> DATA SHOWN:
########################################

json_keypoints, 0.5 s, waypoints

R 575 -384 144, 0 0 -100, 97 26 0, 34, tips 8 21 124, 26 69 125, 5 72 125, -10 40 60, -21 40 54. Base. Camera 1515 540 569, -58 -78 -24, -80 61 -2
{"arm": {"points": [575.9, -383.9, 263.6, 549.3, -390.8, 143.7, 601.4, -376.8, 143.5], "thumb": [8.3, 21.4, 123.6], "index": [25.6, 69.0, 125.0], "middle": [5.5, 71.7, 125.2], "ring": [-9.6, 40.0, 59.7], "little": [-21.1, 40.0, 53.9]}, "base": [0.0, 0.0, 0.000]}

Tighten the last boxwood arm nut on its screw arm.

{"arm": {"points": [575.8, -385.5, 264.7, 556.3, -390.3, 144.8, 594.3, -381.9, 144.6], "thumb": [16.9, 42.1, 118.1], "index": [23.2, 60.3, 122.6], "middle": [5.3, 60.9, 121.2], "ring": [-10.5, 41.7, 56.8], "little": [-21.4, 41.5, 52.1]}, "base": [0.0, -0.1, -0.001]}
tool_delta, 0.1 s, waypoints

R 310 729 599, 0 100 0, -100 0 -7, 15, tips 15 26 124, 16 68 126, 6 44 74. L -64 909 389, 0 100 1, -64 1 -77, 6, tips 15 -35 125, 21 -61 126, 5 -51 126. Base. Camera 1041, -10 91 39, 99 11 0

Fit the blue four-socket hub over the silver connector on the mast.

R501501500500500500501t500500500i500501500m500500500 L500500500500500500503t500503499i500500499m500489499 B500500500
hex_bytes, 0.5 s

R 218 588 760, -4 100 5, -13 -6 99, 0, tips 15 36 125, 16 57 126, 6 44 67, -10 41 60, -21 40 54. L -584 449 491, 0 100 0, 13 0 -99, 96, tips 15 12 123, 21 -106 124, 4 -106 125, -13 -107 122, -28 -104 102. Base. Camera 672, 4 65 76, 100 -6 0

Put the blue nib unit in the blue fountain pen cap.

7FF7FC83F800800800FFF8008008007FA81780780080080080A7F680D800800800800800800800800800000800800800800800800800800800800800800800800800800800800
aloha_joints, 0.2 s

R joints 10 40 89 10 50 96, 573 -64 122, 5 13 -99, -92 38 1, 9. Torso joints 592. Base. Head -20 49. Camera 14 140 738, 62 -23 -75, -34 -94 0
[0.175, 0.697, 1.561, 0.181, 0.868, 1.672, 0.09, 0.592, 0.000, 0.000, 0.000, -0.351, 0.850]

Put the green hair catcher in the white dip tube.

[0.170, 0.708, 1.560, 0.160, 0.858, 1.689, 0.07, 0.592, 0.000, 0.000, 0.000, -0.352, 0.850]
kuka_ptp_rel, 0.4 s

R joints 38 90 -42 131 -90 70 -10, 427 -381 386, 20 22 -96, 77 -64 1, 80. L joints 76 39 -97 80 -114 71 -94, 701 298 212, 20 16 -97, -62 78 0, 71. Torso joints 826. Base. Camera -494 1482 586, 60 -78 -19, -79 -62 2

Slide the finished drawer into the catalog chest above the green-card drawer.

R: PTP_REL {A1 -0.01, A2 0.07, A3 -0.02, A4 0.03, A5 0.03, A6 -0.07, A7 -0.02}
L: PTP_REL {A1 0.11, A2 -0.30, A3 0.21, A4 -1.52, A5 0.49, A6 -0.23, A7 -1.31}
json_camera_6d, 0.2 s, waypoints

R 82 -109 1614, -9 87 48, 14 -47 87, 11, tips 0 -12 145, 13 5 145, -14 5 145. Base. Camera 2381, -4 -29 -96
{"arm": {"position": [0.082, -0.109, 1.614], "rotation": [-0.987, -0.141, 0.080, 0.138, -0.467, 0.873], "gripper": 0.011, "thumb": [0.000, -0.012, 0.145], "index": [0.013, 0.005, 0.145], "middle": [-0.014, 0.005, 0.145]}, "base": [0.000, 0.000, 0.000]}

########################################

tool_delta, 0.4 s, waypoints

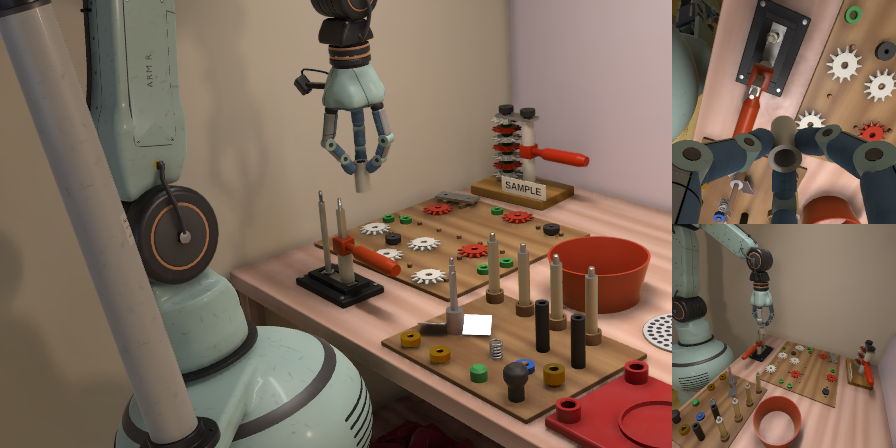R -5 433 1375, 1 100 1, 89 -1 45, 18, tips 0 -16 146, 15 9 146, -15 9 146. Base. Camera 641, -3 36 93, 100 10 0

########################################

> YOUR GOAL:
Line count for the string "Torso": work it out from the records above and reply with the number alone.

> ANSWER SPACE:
2